Welche Chancen auf Veränderung gibt es also? Für einen Machtwechsel seien faire Wahlen entscheidend. "Um Wahlen zu gewinnen", so Adar, müsse die Opposition erst mal sicher stellen, dass es an der Wahlurne mit rechten Dingen zugeht.
Was bringt die Zukunft für die Türkei?
2023 ist sowohl für die Türkei selbst als auch für die Beziehungen der Türkei zur EU ein entscheidendes Jahr, meint Cigdem Nas, Generalsekretärin der Economic Development Foundation in Istanbul, einem der führenden Think Tanks für die türkisch-europäischen Beziehungen.

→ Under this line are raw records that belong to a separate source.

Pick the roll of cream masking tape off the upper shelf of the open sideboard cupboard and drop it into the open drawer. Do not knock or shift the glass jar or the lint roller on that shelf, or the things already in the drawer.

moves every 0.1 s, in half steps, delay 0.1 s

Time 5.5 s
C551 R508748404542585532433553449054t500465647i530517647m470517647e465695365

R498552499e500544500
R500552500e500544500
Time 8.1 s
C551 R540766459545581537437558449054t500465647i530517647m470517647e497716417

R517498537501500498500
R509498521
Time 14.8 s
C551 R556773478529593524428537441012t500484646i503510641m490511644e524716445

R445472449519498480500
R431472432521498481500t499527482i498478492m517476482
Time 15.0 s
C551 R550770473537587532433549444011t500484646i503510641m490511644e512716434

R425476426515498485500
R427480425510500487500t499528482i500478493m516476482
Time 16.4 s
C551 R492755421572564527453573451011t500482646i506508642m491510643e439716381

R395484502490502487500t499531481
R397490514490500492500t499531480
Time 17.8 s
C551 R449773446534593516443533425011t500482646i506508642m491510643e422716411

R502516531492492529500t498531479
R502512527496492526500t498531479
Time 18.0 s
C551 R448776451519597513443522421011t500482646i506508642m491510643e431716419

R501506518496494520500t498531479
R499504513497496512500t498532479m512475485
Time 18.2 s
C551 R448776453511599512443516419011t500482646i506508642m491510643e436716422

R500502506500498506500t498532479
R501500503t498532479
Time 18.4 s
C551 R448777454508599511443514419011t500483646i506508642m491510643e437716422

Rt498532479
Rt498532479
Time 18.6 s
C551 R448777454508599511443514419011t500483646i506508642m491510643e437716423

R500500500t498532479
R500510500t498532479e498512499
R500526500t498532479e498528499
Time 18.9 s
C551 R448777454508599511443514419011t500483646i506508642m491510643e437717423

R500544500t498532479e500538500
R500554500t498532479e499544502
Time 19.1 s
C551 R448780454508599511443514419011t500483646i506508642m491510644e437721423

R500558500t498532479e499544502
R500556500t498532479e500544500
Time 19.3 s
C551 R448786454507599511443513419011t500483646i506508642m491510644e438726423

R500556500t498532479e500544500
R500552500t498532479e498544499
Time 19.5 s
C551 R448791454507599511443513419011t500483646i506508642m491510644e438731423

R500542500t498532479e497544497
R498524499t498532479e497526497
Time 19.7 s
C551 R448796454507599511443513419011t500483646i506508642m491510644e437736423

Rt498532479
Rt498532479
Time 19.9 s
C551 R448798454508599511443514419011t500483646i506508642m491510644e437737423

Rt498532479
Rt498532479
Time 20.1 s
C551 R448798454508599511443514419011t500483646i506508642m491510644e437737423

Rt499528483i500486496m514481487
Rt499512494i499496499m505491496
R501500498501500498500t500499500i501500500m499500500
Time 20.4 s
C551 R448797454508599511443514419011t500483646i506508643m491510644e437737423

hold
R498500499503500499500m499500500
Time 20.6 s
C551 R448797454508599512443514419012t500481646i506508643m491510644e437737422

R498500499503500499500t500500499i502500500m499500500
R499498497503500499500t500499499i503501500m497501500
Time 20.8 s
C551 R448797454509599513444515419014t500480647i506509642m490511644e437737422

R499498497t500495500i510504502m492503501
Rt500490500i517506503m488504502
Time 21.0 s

"Sollte die Opposition gewinnen, dann wird sie sich vor allem auf eine Rückkehr zur parlamentarischen Demokratie konzentrieren, und ein solcher Prozess wird auch eine Agenda der Demokratisierung beinhalten. In einem solchen Szenario könnte man eine Wiederbelebung einer EU-Perspektive für die Türkei erwarten", sagt sie.
Doch man solle realistisch bleiben: "Wenn es keine wirkliche Veränderung bei den türkischen Plänen für einen EU-Beitritt gibt, dann wird sich eher die Natur der Beziehungen verändern. Weg von der Perspektive eines Beitrittskandidaten hin zu einer interessengeleiteten Partnerschaft."
"Auch dann bleibt die Türkei Teil einer weiter gefassten europäischen Architektur und ein entscheidender Faktor für die europäische Sicherheit," so Nas. Und weil kein Ende des russischen Angriffskrieges auf die Ukraine abzusehen ist, wird Ankaras Rolle als Vermittler, in der es schon einige Erfolge verbuchen konnte, auch im neuen Jahr diplomatische Früchte für die Türkei tragen.